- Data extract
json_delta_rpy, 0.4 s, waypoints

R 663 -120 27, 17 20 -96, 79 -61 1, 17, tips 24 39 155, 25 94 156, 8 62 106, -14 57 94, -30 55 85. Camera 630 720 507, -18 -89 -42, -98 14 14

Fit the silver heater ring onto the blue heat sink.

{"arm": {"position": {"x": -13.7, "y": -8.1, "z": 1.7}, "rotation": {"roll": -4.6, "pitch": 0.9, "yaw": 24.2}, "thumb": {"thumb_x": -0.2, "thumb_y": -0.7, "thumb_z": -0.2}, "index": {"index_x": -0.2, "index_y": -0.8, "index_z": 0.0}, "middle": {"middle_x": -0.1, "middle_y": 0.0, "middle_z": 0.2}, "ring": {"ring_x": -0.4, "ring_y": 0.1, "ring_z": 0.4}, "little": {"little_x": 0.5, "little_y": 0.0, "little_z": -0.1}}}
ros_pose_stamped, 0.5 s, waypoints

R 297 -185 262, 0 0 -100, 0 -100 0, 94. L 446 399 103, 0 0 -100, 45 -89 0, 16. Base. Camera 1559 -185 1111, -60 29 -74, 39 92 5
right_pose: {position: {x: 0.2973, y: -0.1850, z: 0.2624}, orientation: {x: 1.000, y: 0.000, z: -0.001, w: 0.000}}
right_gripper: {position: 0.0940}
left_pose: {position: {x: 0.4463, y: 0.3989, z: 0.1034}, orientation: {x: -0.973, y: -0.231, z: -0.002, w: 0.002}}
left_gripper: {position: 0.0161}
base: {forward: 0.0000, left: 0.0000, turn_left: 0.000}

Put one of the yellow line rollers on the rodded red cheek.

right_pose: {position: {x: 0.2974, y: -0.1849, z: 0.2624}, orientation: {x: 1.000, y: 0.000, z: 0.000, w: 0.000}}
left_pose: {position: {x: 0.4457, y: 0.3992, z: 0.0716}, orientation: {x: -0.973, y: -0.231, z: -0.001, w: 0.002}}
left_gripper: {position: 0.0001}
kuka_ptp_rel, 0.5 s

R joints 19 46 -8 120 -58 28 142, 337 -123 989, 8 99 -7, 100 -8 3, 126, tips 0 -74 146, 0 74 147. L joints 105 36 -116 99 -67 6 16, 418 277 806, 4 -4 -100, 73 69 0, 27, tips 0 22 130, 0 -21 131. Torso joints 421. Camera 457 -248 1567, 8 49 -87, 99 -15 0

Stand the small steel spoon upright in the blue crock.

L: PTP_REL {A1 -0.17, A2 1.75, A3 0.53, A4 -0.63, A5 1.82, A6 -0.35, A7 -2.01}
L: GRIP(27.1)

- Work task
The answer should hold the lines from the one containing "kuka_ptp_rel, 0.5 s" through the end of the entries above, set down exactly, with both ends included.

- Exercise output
kuka_ptp_rel, 0.5 s

R joints 19 46 -8 120 -58 28 142, 337 -123 989, 8 99 -7, 100 -8 3, 126, tips 0 -74 146, 0 74 147. L joints 105 36 -116 99 -67 6 16, 418 277 806, 4 -4 -100, 73 69 0, 27, tips 0 22 130, 0 -21 131. Torso joints 421. Camera 457 -248 1567, 8 49 -87, 99 -15 0

Stand the small steel spoon upright in the blue crock.

L: PTP_REL {A1 -0.17, A2 1.75, A3 0.53, A4 -0.63, A5 1.82, A6 -0.35, A7 -2.01}
L: GRIP(27.1)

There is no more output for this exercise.